• Ian Makes landfall in Cuba with category 3 and with winds of 185 kilometers per hour

  • Fiona The hurricane strengthens and moves towards Bermuda

  • Earl Hurricane upgraded to Category 2

  • Danielle The remains of the hurricane leave strong storms in a dozen autonomies in Spain

The powerful hurricane Ian crossed western Cuba since early Tuesday morning and left the country in the dark with a

widespread blackout by damaging its electrical service network, in

addition to destroying trees and causing other damage, before continuing towards Florida.

"There is no electricity service in any area of ​​the country at the moment," Lázaro Guerra, technical director of the state-owned Electric Union, said Tuesday night in statements to Cuban television's primetime news program.

When the winds of the cyclone and the swells were still being felt hitting the coast, people on the street were walking

using the light from their phones

, while in some homes they were lighting themselves with candles or rechargeable battery lamps.

The Ministry of Energy and Mines indicated on its side that it is an "exceptional condition", whose solution "requires great precision", and that the electrical service

will be gradually restored

during the early hours of Wednesday in this Caribbean country of

11.2 million inhabitants.

Only the few people who have gasoline-powered generators in their homes or offices have electricity.

The category 3 hurricane, which made landfall at dawn in the province of Pinar del Río, western Cuba, on Tuesday afternoon was 375 kilometers from Sarasota, Florida, and was advancing with

sustained winds of 195 kilometers per hour

at a speed of 17 kilometers per hour.

The National Hurricane Center (NHC) of the United States forecast that

"Ian will approach the west coast of Florida

as an extremely dangerous intense hurricane."

After leaving the island, in several western provinces, including Havana, the wind and rain continued, with a peripheral band of 600 kilometers.

On the way to San Juan y Martínez, 190 km from Havana, one of the hardest hit places and an area of ​​tobacco plantations in Pinar del Río,

flooded crops, uprooted trees and cables thrown

everywhere were seen, Afp journalists confirmed. .

In the town of Consolación del Sur, Caridad Fernández, a 65-year-old housewife, contemplated the disaster on the threshold of her flooded home, with wet mattresses.

The French roof tiles went with the hurricane.

"We have everything damaged, but what we have is faith in maintaining life, and we have that. Everything comes out, except death," said the woman with bags under her eyes after a long night.

"Apocalyptic"

Cigar maker Yuslán Rodríguez, 37, toured nine nearly destroyed tobacco houses, including his own.

"I don't know what we are going to do this year with the (seed) campaign," he said disconsolately.

"It's not this tobacco house, it's

all the tobacco houses in Consolación del Sur"

.

In San Juan y Martínez, the area that produces the best tobacco leaf for Cuban cigars, "it was apocalyptic, a real disaster," Hirochi Robaina, of Finca Robaina, a prestigious tobacco plantation founded in 1845, said on Facebook. about 30 kilometers from the town.

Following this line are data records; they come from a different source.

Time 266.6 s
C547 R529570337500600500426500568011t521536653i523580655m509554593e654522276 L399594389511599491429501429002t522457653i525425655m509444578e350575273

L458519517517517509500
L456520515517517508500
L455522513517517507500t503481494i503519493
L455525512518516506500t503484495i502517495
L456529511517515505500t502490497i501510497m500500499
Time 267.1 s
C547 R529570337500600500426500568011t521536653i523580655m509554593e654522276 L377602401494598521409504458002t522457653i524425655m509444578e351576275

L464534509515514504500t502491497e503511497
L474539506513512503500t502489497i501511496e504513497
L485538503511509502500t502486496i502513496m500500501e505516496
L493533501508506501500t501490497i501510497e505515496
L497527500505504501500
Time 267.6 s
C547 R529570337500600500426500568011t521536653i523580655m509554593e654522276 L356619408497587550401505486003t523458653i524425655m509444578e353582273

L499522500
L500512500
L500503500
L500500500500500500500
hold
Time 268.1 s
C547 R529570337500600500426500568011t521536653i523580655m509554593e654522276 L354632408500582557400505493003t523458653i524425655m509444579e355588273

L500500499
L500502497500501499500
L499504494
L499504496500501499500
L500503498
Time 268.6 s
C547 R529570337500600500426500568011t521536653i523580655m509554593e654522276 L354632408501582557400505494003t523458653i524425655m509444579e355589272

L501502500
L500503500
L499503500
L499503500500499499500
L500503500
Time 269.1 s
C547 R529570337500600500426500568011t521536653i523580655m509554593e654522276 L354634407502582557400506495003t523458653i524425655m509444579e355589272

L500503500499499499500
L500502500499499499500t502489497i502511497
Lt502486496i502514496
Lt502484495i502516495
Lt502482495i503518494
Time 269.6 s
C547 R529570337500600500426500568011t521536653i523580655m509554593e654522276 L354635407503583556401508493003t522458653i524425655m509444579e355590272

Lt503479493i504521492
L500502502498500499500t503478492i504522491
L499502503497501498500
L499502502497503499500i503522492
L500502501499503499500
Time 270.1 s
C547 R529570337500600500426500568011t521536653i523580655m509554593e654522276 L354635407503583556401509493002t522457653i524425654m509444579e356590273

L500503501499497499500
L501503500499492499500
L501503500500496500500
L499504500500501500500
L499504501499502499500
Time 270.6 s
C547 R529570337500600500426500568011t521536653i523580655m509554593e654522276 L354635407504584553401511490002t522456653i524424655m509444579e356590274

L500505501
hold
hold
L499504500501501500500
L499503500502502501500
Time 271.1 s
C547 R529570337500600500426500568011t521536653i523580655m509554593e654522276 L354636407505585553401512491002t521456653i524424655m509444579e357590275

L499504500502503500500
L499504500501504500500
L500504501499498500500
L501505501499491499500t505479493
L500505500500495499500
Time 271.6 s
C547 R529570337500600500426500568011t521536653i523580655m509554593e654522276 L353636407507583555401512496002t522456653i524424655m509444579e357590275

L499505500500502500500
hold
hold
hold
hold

Roofs and windows were blown out, buildings collapsed and rubble scattered on the ground.

The photos published by Robaina show the violence of the hurricane.

President Miguel Díaz-Canel toured the most affected area in Pinar del Río on Tuesday.

"The damage is great," he said on his Twitter, assuring that help is being sent.

"We trust in the people of Pinar del Río, a noble, hard-working people with a lot of experience in these situations. Rest assured that we are going to recover," he said.

Some 40,000 people were evacuated in Pinar del Río

until dawn, reported the first secretary of the ruling Communist Party in the province, Yamilé Ramos.

In the capital it was reported that 4,000 people would be evacuated.

Tree branches blocked streets, while winds blew away tin roofs and road signs.

Etecsa, the state telephone company, reported serious damage to towers and poles and that cell phone and internet service was affected in the capital, as well as in Pinar del Río and Artemisa.

Heavy rain and wind

Residents in the US state of Florida are also bracing for Ian's imminent arrival, after Governor Ron DeSantis declared a state of emergency in 67 counties on Monday.

"During the night and this morning, some models that have been made

project a landfall in southern Tampa Bay

," the governor said at a press conference on Tuesday, specifying that it could make landfall in Sarasota.

"You have to understand that the impacts will be much broader" with "catastrophic flooding and life-threatening storm surges," he said.

In Tampa, employees handed out free sandbags to protect property from the water.

Amanda Harrison waited hours to get the sandbags.

"My hope is that I can get the maximum number of bags. And my fear is that they won't do any good," she said in Tampa, the 66-year-old woman.

The US president, Joe Biden, also ordered a

state of emergency in Florida

, which allows the release of federal aid funds.